This was one of my first serious worked figures. It also virused me for big scales. If at airplane models I'm stubborn to remain at 1/72 scale, in figures I appreciate the spaces where I can tell the story. Big scales gives you the opportunity to play with textures of materials and to make details credible without oversize them.
A samurai sword in 54 mm scale will be either to thick to be realistic or too thin to resist accidents.
And above all, my sight is no more what it used to be. Maybe that is the reason that I tend to think that scales from 75 up draw all the attention in an exhibition.
Well, this figure was sold by Pegaso models as a 90 mm one. After a few years when I purchased the 90 mm Viking from them I found out that all samurai series from Pegaso is in fact 120 mm.
I was so inspired by this figure that I conceived a whole story for it. As a good omen, at that time I was reading the Taiko saga by Eiji Yoshikawa, in which it was described the begining of the use on a large scale (by Toyotomi Hideioshi) of the fire arms. The archebuse was known to Japanese as Tekko.
In my imagination this guy properly armoured, with sandals and even exquisite accessories could not be a simple ashigaru, how Pegaso named it. Instead he might be a bushi with quite some hopes for a good position in the clan hierarchy. Willing to please his Daimyo but somehow frustrated that he was asigned to lead a group armed with those strange new weapons that will keep him away from any glorious involvement in an important combat, he is trying to make the best and influence the course of the assault by using himself a tekko.
The work at the figurine was a provocation due to it's weight. It can be considered fitness for the left hand to keep it steady or turn it slowly during the painting process.
I painted the separate head and arms but eventually it had to came together and I guess after the final assembly it weights around 300 grams.
The process of building and painting is revealed in the following pictures:
I accorded A special attention to the base.
The idea was to combine the atmosphere of a beautiful warm spring with the destructiveness of the human conflicts. For that reason I had in mind a defective wooden ashtray that I saw on a 1 dollar kind of shop in my neighborhood. I guess it was a piece of pine root. The defect served well my purposes, representing a fracture in the land due to the seismic activity of the Nippon islands.

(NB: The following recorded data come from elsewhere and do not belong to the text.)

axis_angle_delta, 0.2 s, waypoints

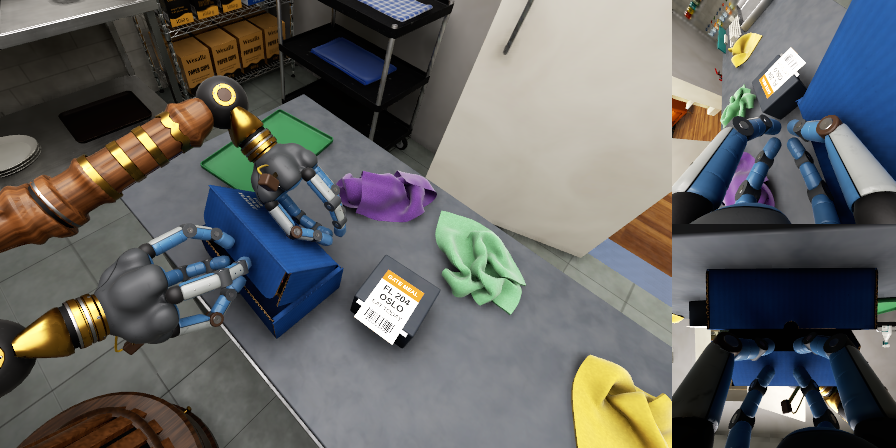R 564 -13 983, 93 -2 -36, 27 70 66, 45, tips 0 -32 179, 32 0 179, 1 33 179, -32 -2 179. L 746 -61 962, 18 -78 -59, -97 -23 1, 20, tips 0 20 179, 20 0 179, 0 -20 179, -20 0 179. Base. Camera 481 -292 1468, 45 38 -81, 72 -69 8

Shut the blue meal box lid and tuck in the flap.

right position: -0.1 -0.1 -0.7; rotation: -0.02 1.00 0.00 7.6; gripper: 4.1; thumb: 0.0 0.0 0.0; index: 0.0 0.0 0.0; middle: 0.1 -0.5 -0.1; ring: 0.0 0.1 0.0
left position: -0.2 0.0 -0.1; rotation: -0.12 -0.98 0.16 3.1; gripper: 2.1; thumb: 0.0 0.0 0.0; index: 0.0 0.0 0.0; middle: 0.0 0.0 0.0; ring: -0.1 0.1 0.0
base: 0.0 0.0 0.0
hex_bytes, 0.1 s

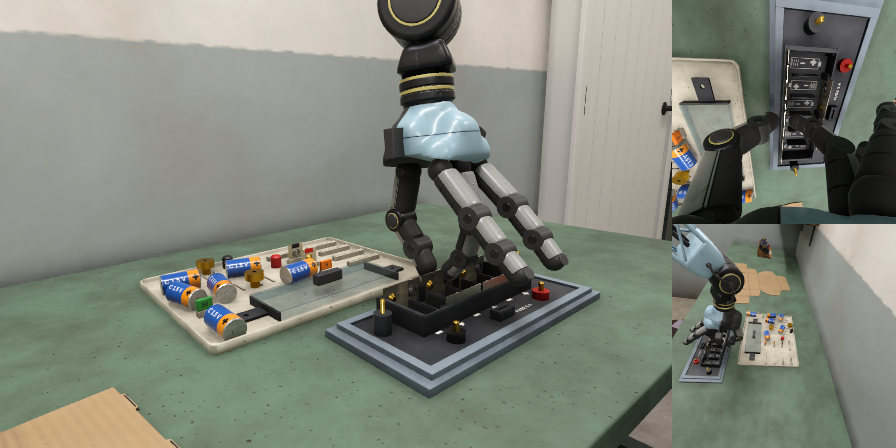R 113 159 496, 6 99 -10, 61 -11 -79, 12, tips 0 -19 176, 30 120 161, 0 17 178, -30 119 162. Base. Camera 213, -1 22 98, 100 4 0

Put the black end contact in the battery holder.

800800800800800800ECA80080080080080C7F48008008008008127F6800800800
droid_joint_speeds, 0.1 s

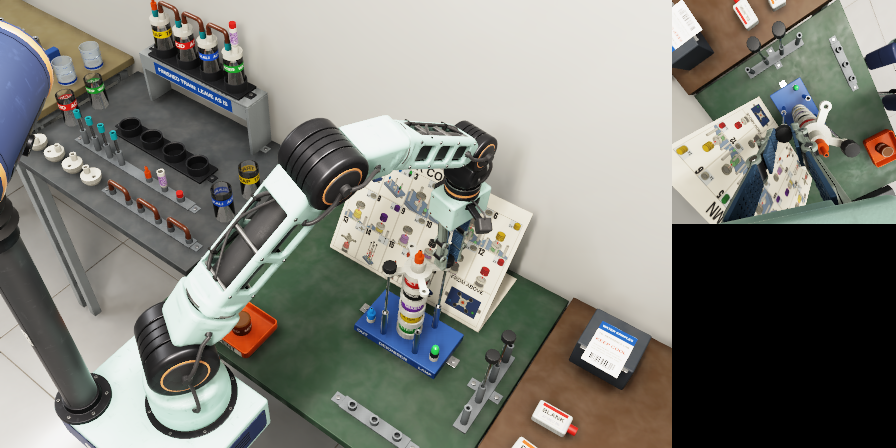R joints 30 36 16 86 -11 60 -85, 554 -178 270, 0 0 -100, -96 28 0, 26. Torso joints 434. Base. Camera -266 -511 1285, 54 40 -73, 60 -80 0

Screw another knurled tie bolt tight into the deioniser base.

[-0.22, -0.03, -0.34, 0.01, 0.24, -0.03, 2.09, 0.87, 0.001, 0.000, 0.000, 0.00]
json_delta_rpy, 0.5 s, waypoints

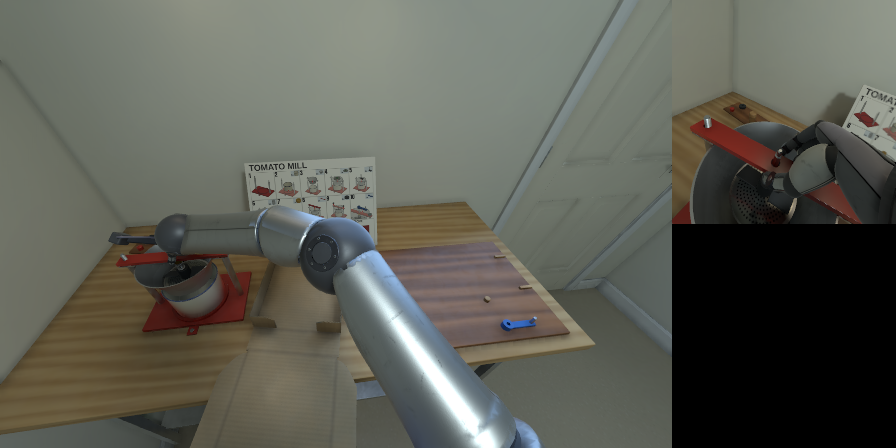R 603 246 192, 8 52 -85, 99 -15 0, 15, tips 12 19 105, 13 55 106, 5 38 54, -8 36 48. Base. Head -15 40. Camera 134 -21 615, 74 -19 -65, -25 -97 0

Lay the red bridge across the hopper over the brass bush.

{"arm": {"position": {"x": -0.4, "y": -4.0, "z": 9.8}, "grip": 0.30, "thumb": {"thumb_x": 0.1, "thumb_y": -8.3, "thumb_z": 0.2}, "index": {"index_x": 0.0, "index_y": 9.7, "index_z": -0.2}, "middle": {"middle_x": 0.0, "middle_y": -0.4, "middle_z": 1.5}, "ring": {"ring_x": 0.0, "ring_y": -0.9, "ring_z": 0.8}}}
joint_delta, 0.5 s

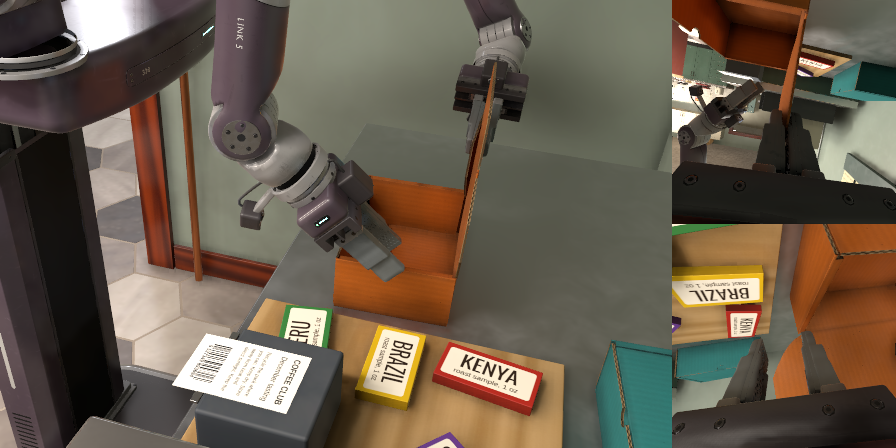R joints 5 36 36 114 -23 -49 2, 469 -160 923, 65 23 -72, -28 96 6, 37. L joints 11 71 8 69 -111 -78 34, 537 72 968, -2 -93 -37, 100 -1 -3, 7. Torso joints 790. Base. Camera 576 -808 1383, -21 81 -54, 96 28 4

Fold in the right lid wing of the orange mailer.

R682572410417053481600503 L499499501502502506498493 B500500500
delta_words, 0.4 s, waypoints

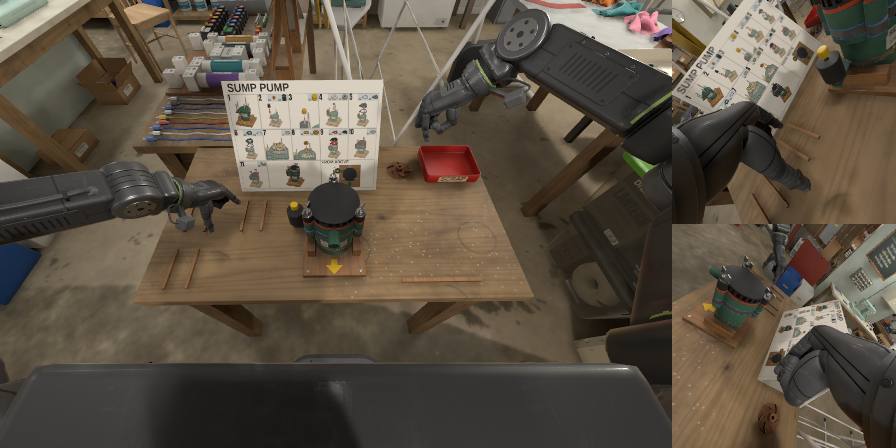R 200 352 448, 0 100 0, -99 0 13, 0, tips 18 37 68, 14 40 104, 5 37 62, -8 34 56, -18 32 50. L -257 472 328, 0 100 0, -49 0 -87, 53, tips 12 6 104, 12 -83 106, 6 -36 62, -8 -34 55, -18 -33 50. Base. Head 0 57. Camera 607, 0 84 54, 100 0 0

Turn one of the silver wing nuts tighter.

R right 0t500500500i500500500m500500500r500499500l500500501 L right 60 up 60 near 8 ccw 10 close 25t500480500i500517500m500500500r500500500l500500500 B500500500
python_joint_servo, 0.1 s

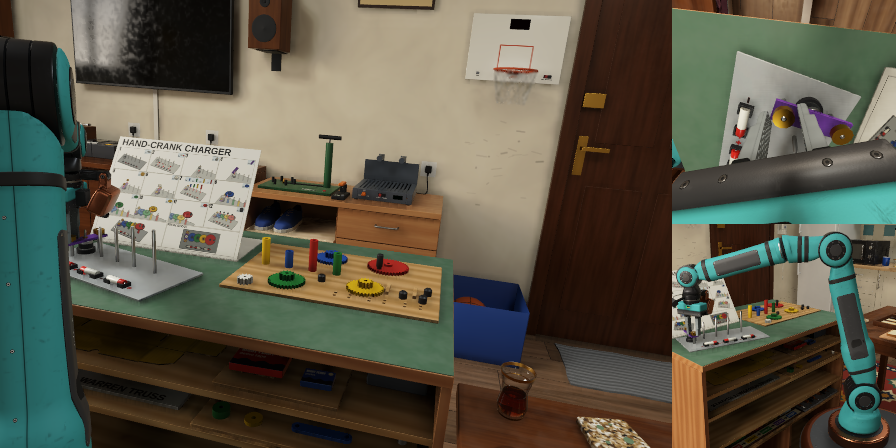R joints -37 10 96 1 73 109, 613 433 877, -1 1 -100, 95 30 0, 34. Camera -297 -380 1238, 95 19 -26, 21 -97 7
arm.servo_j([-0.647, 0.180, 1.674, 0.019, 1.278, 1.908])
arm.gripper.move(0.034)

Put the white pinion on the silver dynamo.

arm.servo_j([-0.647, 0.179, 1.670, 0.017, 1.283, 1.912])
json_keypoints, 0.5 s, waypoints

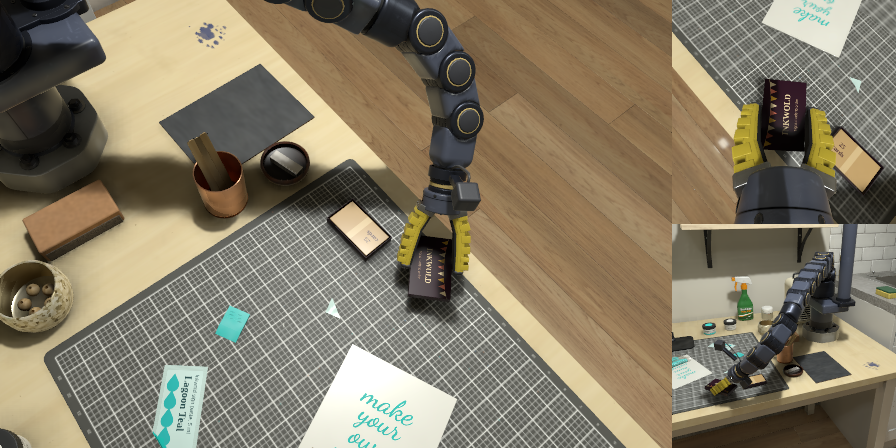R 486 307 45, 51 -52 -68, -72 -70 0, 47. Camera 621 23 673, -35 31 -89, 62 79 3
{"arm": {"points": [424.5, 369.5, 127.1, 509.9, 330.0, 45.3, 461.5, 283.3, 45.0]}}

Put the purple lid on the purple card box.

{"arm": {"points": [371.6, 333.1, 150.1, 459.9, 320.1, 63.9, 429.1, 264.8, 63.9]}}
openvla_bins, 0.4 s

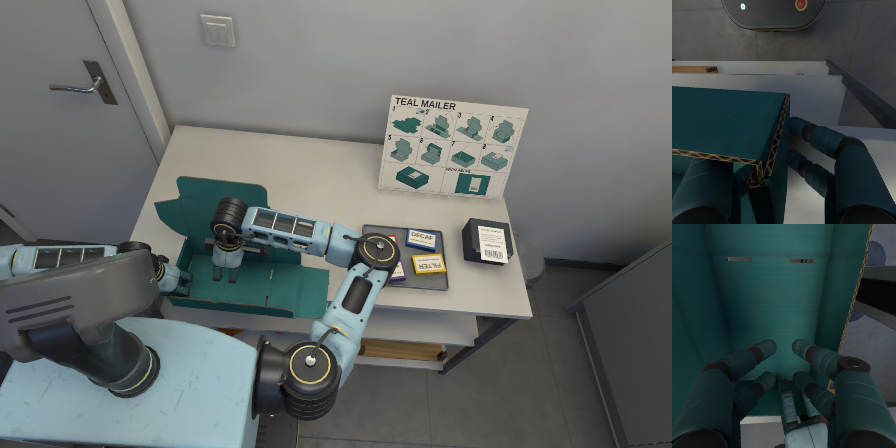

Also it creates a certain dramatism to the scene - the subject is on the edge of this ravine so the future that lies ahead is uncertain.
The metal base from the kit was integrated on the upper surface with an equivalent for Milliput.
Vegetation was represented with various forms of moss gathered from my yard in the countryside.
The tree tries to picture a quince tree or a malformed wild peach tree.
The trunk was made from a piece of oak root. For the buds I used unexpanded polystyrene granules (those are warmed and pressed to form the PS foam).
I had to cut and attach every leaf and bud, but the result was pleasing.
The model was awarded in several occasions and that was a very encouraging start for me.